The situation with Serbia is more stable now, but the state has spent too much energy on this battle. Both Serbia and Kosovo should focus on employment policies, on the economy, on fighting corruption: real problems. Instead, they are hostages to each other. There is a joke that I will try to translate: “A young boy calls his father and says: I’ve caught the thief. And the father says: Hold him. So the young boy: I can’t. He is not letting me go”.

Can I ask you to comment on the recent veto by France to further EU enlargement?

I usually do not comment on political issues because I am an artist, but definitely what happened would not bring a positive message to people in Northern Macedonia, in Albania and of course in Kosovo. Europe has not kept its promise. People could lose hope and trust, and this could lead some politicians to work on a ‘Pan-Albanian’ Union. At the same time, I think that we should not rely totally on Europe. The easiest way to survive would be to make people feel fine in their country by fixing internal problems. 

When you were dismissed as director of the National Theatre in Kosovo, did you think of leaving the country?

Not really, because I enjoy being there. It is a fascinating period for a writer to live in a place like Kosovo. The work you do has a meaning. You are actually shaping the identity of this young country, and helping to make it more tolerant by putting on stage shows like “Fiftyfive Shades of Gay”.

Your “Qendra Multimedia” is known as “the only independent theatre company” in Kosovo. Who are you?

We founded Qendra in 2002, but then we used to produce mostly plays for children. In 2011, we sat and thought: “What are we going to do? Are we going to produce the same shit as the National Theatre? Will we try to imitate the big European productions with no money and no technology? No, let’s focus on stories”. Since we tackle taboos or sensitive topics, there are often police out of the theatres in Kosovo or in Serbia where we stage. Homophobes, nationalists, and fascists, of course, hate us. Sometimes they call us “traitors”, but it’s part of the game. Some government officials very often hate us because they think we do not bring a good image of Kosovo abroad, but it means that what we do matters. We do not work in a comfort zone, but that’s exactly where theatre should be.
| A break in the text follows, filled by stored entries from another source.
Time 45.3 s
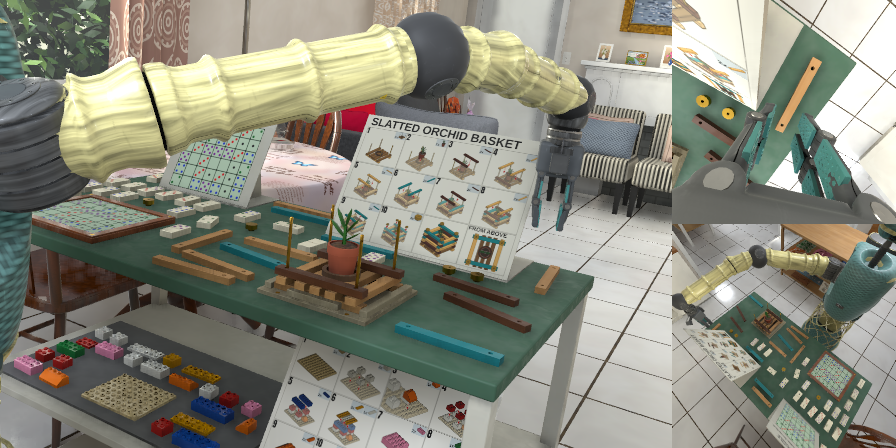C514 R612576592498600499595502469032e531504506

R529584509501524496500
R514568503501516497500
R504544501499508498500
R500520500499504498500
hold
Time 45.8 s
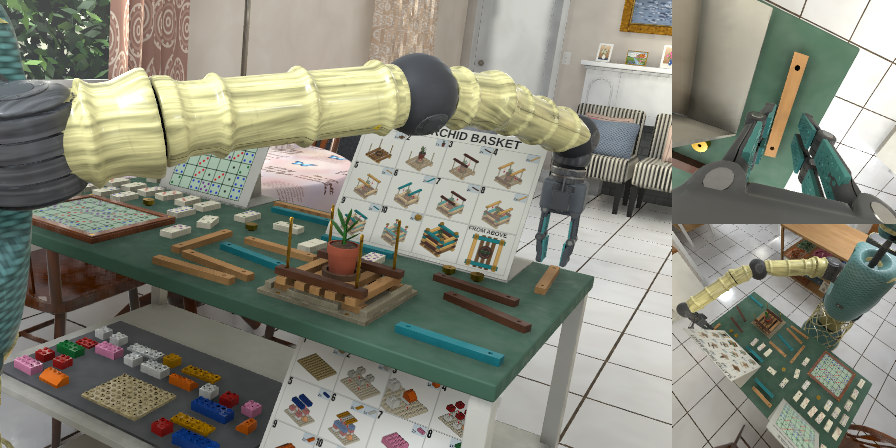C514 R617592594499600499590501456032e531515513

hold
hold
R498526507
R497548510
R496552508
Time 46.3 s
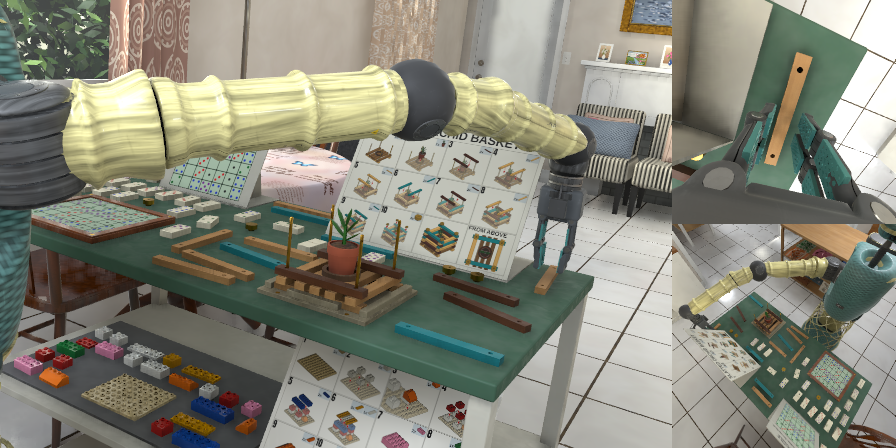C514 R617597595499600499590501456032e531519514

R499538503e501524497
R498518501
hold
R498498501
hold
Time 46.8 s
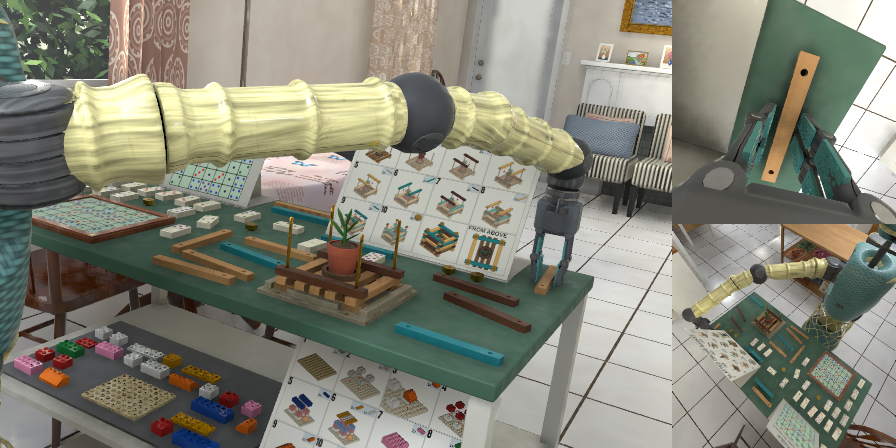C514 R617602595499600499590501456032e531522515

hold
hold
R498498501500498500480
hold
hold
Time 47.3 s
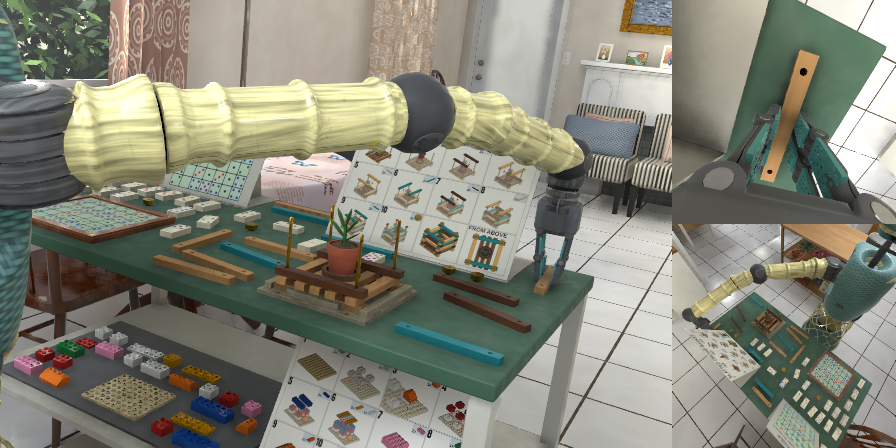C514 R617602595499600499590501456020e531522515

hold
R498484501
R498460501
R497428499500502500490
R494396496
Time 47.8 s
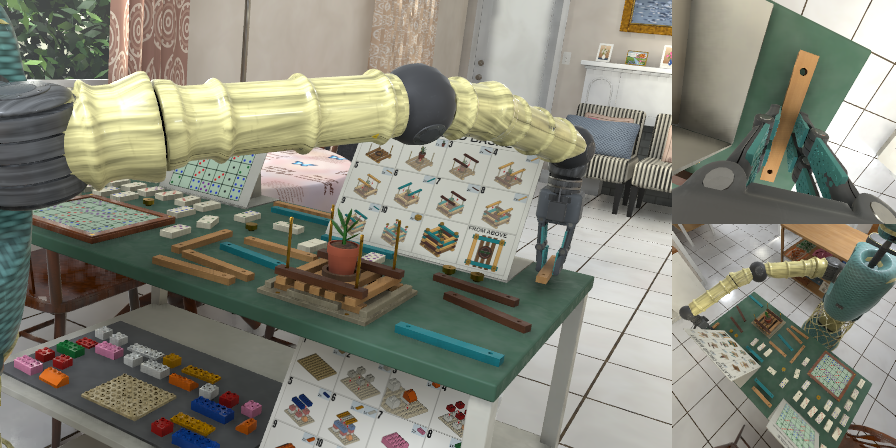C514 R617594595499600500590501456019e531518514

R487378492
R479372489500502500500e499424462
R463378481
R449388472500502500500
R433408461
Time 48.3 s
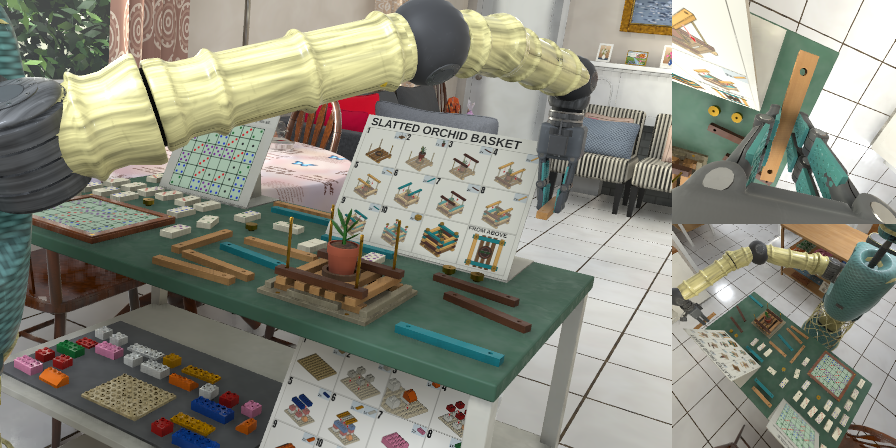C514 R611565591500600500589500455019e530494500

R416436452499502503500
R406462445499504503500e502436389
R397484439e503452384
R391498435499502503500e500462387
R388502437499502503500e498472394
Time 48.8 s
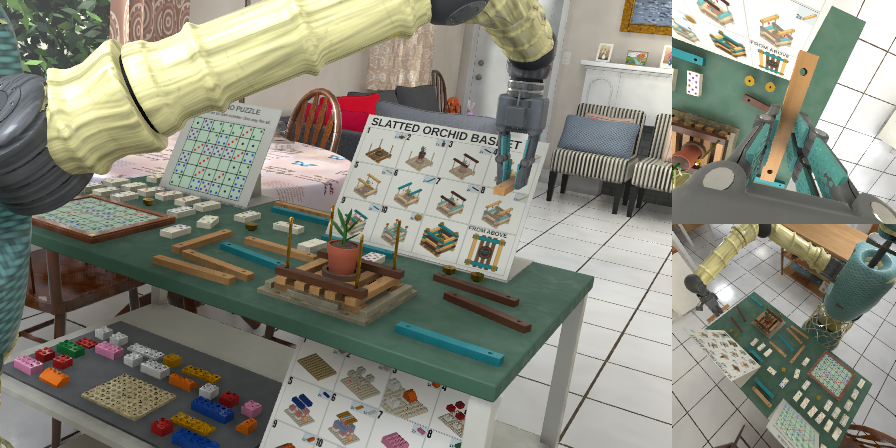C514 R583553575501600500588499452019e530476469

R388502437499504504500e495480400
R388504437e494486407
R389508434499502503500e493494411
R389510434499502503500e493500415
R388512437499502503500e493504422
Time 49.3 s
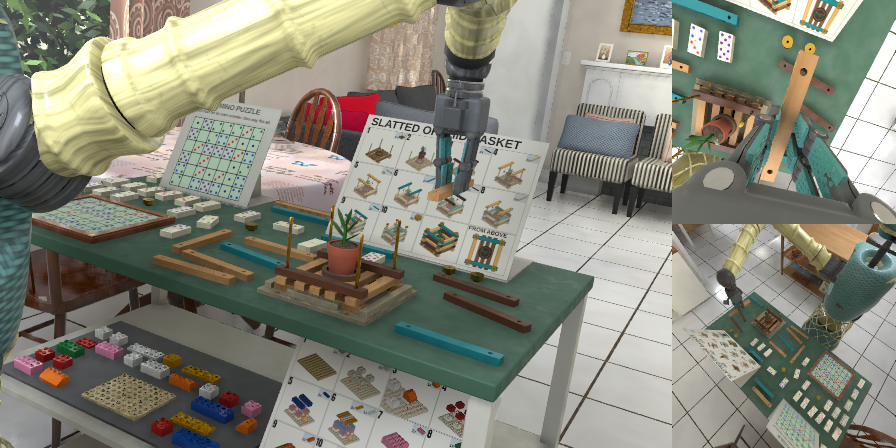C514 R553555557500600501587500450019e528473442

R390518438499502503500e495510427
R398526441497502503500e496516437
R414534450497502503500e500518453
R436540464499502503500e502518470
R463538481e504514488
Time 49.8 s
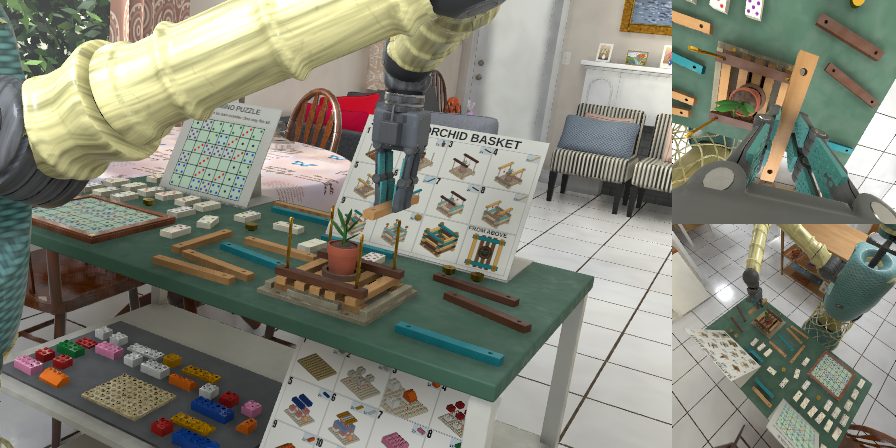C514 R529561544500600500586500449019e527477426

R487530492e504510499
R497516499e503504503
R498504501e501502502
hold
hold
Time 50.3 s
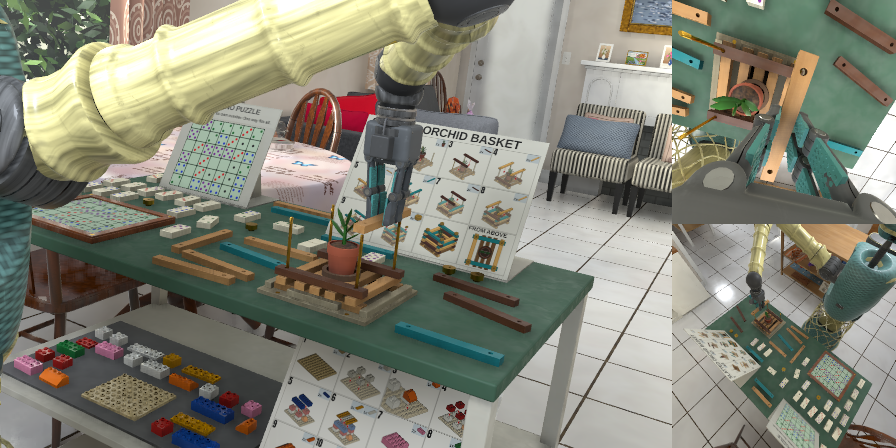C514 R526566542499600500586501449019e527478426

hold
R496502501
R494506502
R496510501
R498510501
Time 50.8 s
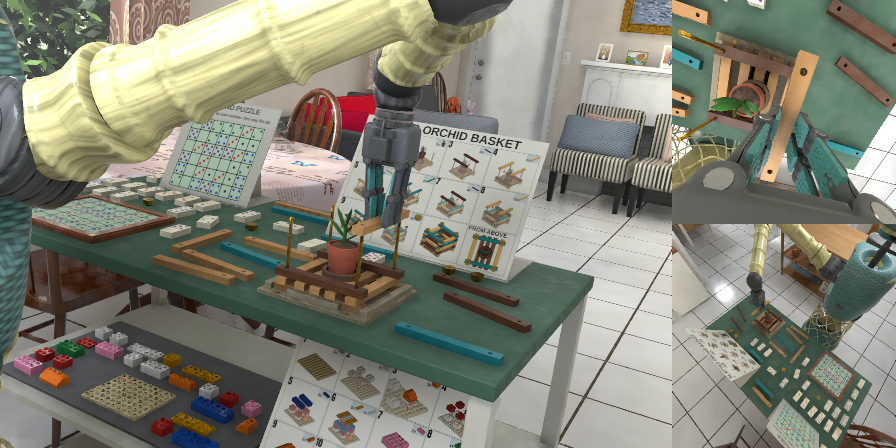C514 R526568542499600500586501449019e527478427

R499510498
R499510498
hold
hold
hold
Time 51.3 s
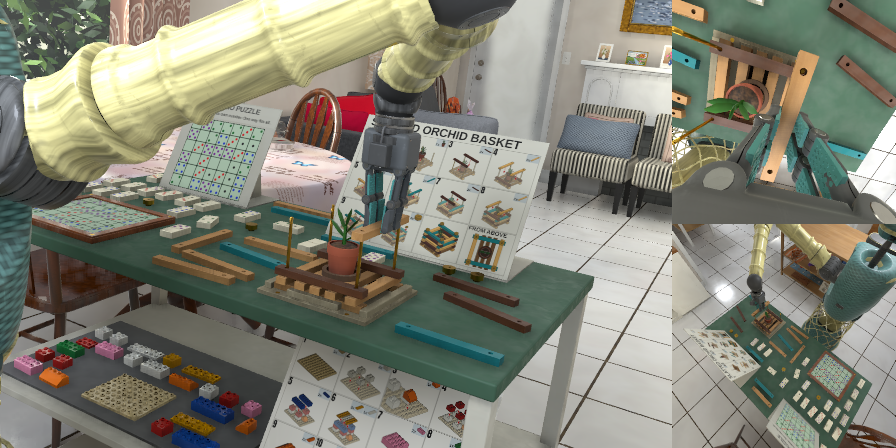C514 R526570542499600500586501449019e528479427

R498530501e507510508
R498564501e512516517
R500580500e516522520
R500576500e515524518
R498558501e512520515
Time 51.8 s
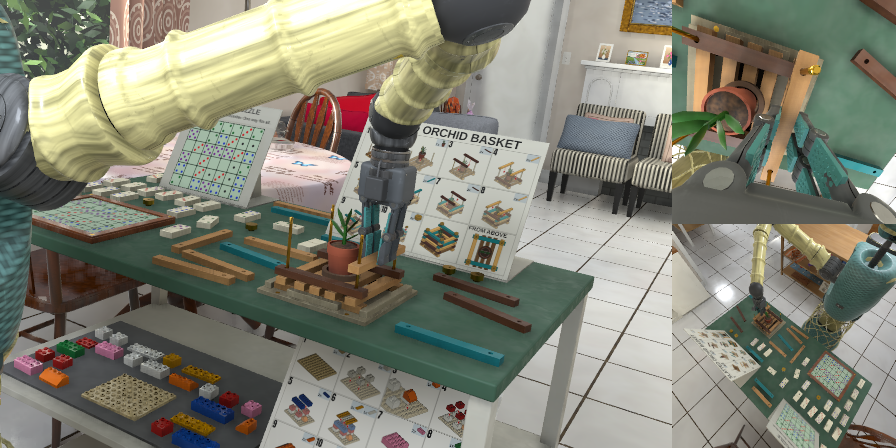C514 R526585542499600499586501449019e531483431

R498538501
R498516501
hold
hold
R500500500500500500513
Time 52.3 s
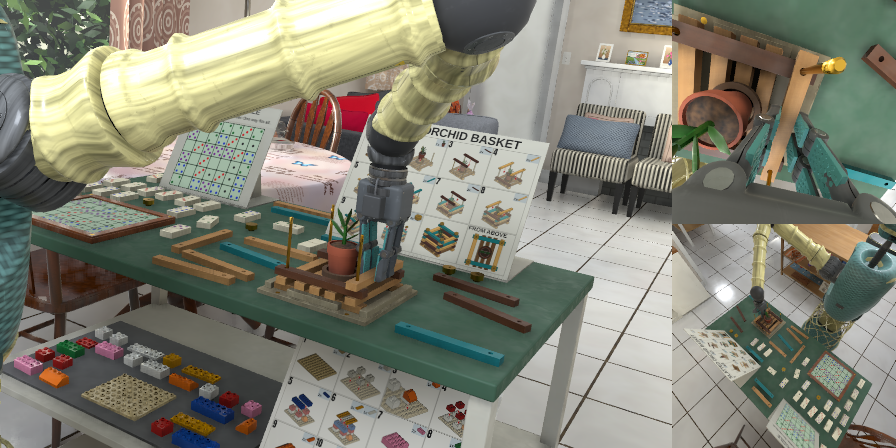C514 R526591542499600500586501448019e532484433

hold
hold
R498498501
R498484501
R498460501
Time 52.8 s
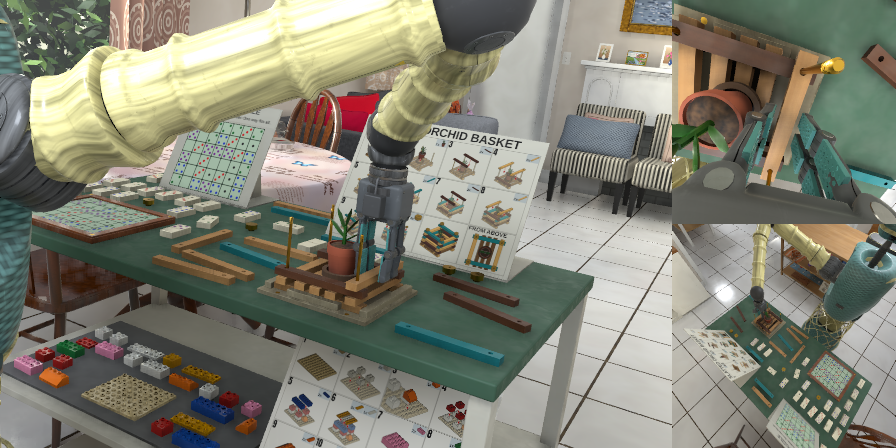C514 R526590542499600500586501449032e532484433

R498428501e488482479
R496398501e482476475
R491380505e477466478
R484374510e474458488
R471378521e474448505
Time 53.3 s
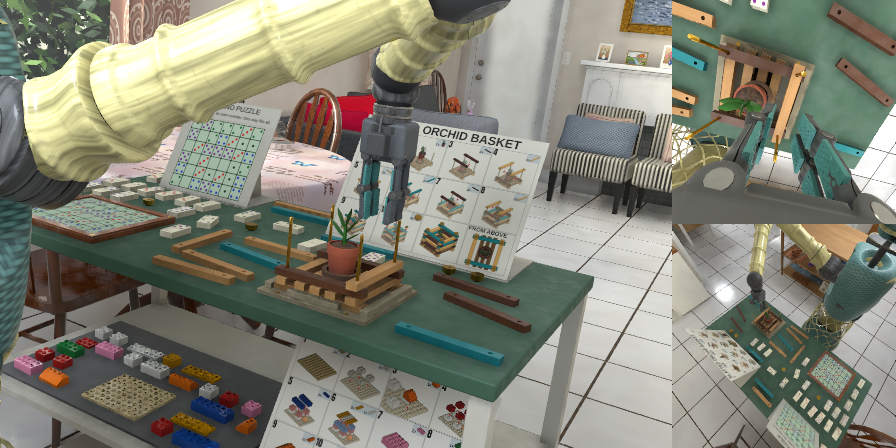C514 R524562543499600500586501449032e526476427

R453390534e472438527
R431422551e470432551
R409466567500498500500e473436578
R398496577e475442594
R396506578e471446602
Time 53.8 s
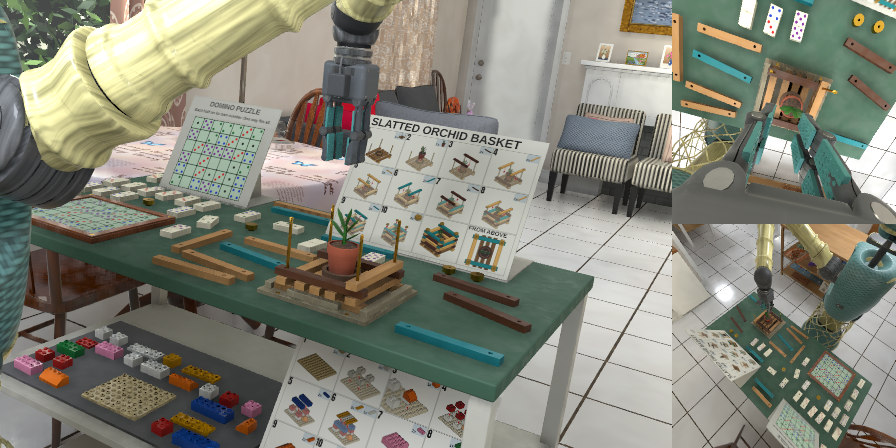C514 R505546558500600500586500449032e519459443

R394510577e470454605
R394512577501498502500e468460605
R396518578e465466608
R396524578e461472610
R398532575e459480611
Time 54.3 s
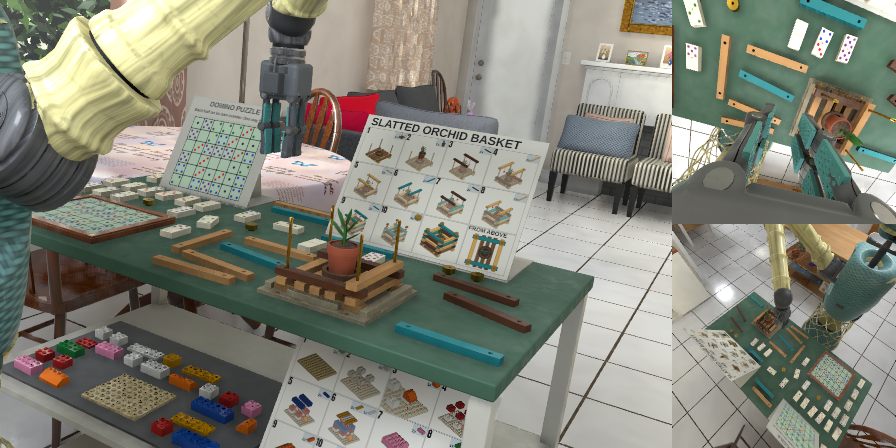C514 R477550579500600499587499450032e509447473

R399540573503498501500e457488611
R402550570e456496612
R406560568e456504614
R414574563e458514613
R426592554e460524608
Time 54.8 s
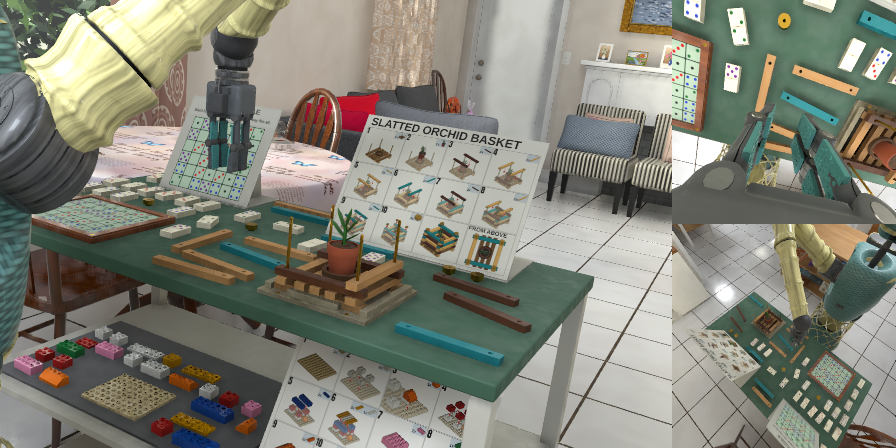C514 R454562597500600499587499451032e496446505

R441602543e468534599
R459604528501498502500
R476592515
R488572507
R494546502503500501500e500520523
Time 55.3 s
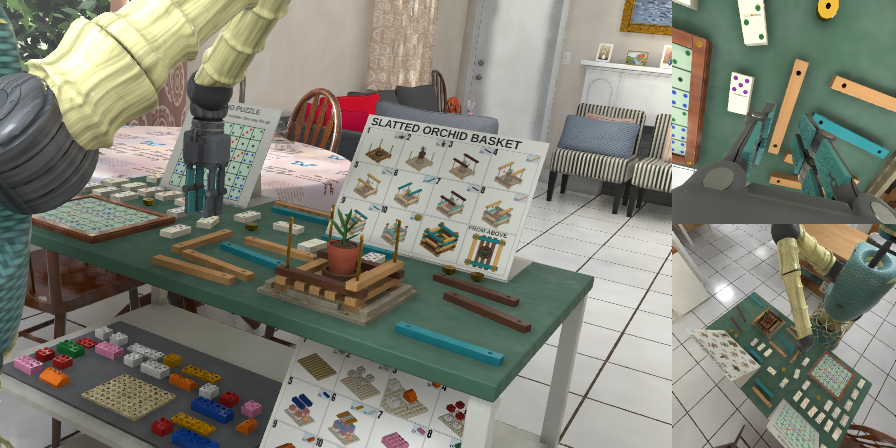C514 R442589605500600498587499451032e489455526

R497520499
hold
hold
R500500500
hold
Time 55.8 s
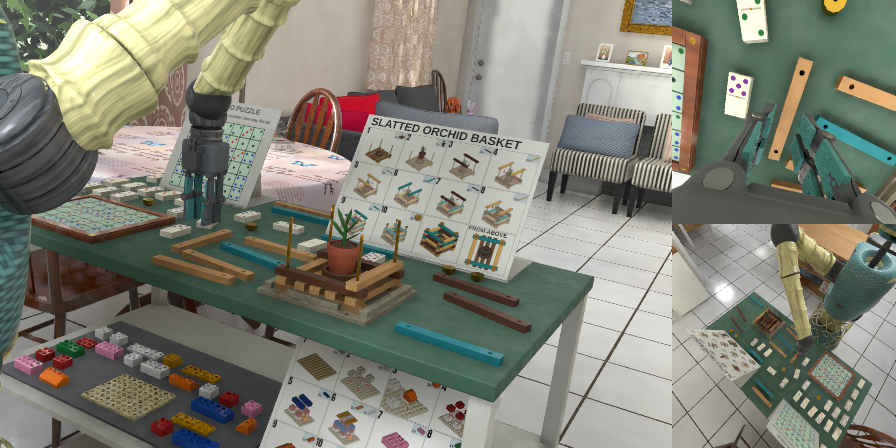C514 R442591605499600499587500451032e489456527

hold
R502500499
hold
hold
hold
Tell me something about the theatre festival Showcase that took place in Prishtina from October 31 to November 3: what is it about?

It is hard for Kosovar artists to show their work to international producers. Not everybody is willing to visit Kosovo because they believe that it is still a dangerous country. So last year, in 2018, we decided to arrange an event called “Showcase” to bring journalists and producers to Prishtina. It worked well. For example, we managed to take “Peer Gynt” to Lyon because some representatives of “Sens Interdits” were there last year. This year it has turned into a national event. We try to fight the isolation of the country by enabling Kosovar artists to meet and dialogue with their international counterparts.

Is theatre popular in Kosovo?

I am quite optimistic because in the last couple of years something has changed. Kosovar directors or regional directors who work in Kosovo have started to produce good political works. 95% of the theatre audience is under 35 because the ticket is only 1 Euro for them. And young people want to see this kind of political plays on stage.